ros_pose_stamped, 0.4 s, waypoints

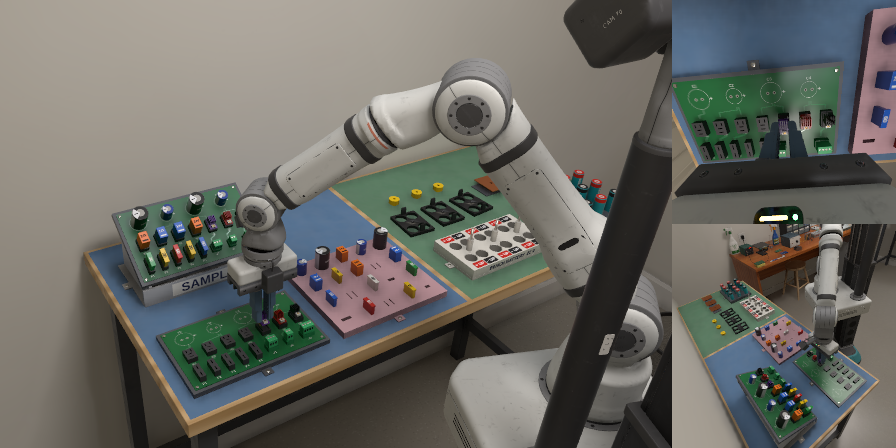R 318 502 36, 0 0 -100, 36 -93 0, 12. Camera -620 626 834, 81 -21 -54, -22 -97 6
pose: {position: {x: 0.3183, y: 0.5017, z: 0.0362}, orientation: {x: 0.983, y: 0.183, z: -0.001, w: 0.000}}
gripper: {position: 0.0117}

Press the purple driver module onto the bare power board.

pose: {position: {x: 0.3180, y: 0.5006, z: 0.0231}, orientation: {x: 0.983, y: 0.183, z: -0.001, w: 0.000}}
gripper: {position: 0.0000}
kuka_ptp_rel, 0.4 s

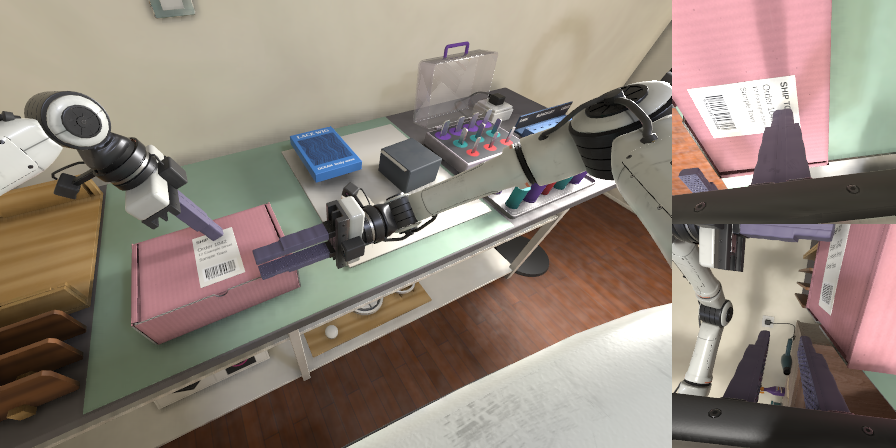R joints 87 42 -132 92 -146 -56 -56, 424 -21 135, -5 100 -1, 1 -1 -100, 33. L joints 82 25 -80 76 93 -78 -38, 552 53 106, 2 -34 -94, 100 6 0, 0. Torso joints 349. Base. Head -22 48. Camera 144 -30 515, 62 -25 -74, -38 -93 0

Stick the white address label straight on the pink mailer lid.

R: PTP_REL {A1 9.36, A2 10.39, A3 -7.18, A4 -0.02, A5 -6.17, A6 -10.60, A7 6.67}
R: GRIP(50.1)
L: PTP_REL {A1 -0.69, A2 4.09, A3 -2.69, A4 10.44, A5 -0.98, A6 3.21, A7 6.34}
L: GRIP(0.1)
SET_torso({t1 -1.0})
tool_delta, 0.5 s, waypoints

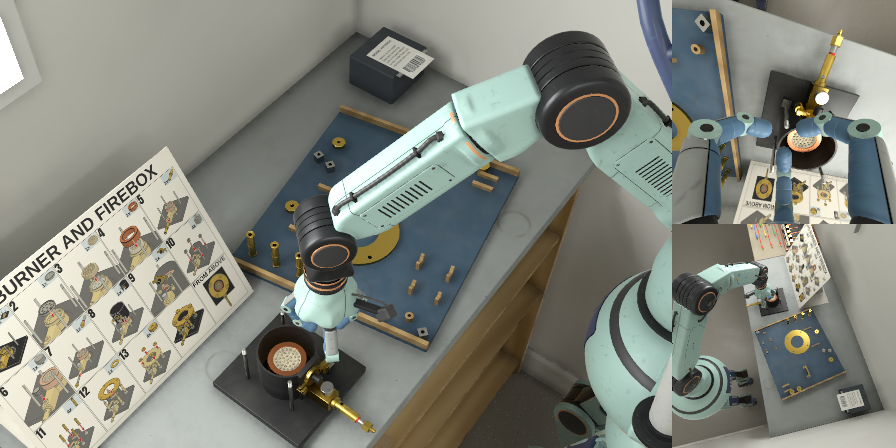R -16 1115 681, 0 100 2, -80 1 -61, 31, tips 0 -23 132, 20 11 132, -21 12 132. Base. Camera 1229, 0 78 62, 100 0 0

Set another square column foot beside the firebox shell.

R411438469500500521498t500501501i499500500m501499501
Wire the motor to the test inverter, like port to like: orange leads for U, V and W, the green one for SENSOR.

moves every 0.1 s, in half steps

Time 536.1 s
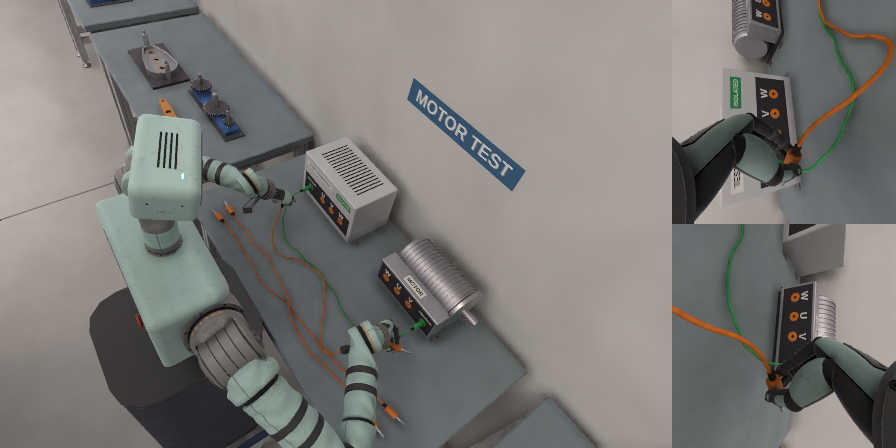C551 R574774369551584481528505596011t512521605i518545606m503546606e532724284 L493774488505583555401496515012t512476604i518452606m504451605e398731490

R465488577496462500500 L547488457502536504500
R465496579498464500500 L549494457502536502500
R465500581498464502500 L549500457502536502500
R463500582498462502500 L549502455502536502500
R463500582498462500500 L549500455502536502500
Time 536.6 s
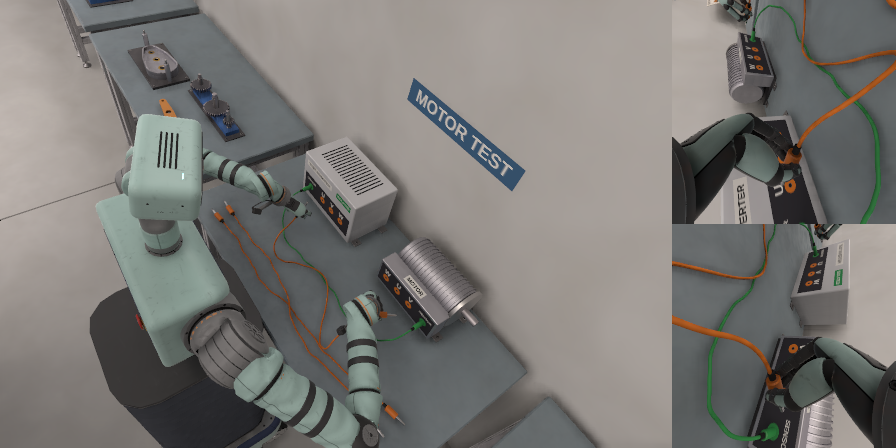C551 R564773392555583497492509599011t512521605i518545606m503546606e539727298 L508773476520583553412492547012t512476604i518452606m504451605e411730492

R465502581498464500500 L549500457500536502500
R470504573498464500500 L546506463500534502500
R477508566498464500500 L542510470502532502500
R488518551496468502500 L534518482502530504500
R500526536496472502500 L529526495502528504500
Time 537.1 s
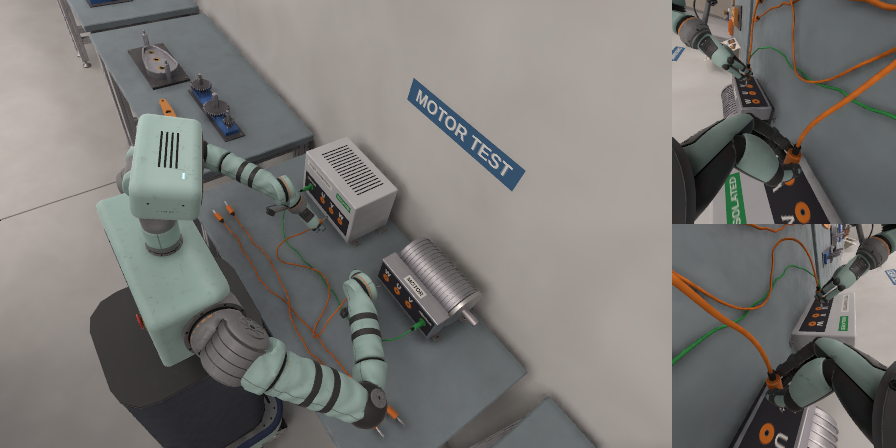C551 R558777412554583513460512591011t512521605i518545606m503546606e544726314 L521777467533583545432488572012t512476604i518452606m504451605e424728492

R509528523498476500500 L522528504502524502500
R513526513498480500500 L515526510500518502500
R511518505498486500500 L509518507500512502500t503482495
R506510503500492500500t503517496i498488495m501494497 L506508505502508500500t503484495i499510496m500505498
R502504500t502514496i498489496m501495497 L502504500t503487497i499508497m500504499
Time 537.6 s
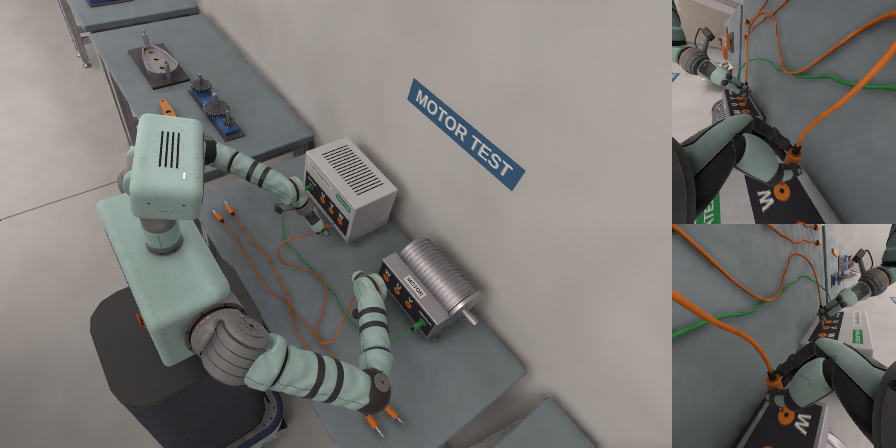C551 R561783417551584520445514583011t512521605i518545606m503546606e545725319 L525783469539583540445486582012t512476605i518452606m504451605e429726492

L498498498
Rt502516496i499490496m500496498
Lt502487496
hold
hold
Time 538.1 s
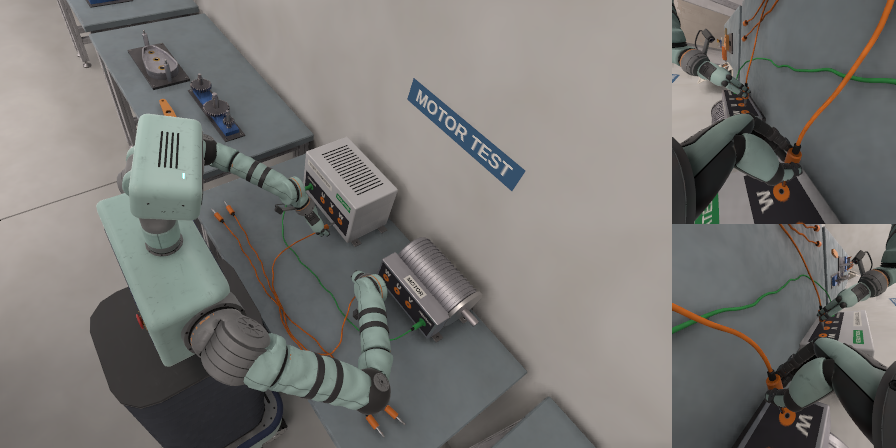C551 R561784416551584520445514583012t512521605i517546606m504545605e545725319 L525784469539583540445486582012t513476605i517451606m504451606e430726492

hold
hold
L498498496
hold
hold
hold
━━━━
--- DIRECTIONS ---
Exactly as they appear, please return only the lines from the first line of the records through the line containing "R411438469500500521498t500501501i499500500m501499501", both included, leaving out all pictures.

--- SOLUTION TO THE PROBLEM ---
ros_pose_stamped, 0.4 s, waypoints

R 318 502 36, 0 0 -100, 36 -93 0, 12. Camera -620 626 834, 81 -21 -54, -22 -97 6
pose: {position: {x: 0.3183, y: 0.5017, z: 0.0362}, orientation: {x: 0.983, y: 0.183, z: -0.001, w: 0.000}}
gripper: {position: 0.0117}

Press the purple driver module onto the bare power board.

pose: {position: {x: 0.3180, y: 0.5006, z: 0.0231}, orientation: {x: 0.983, y: 0.183, z: -0.001, w: 0.000}}
gripper: {position: 0.0000}
kuka_ptp_rel, 0.4 s

R joints 87 42 -132 92 -146 -56 -56, 424 -21 135, -5 100 -1, 1 -1 -100, 33. L joints 82 25 -80 76 93 -78 -38, 552 53 106, 2 -34 -94, 100 6 0, 0. Torso joints 349. Base. Head -22 48. Camera 144 -30 515, 62 -25 -74, -38 -93 0

Stick the white address label straight on the pink mailer lid.

R: PTP_REL {A1 9.36, A2 10.39, A3 -7.18, A4 -0.02, A5 -6.17, A6 -10.60, A7 6.67}
R: GRIP(50.1)
L: PTP_REL {A1 -0.69, A2 4.09, A3 -2.69, A4 10.44, A5 -0.98, A6 3.21, A7 6.34}
L: GRIP(0.1)
SET_torso({t1 -1.0})
tool_delta, 0.5 s, waypoints

R -16 1115 681, 0 100 2, -80 1 -61, 31, tips 0 -23 132, 20 11 132, -21 12 132. Base. Camera 1229, 0 78 62, 100 0 0

Set another square column foot beside the firebox shell.

R411438469500500521498t500501501i499500500m501499501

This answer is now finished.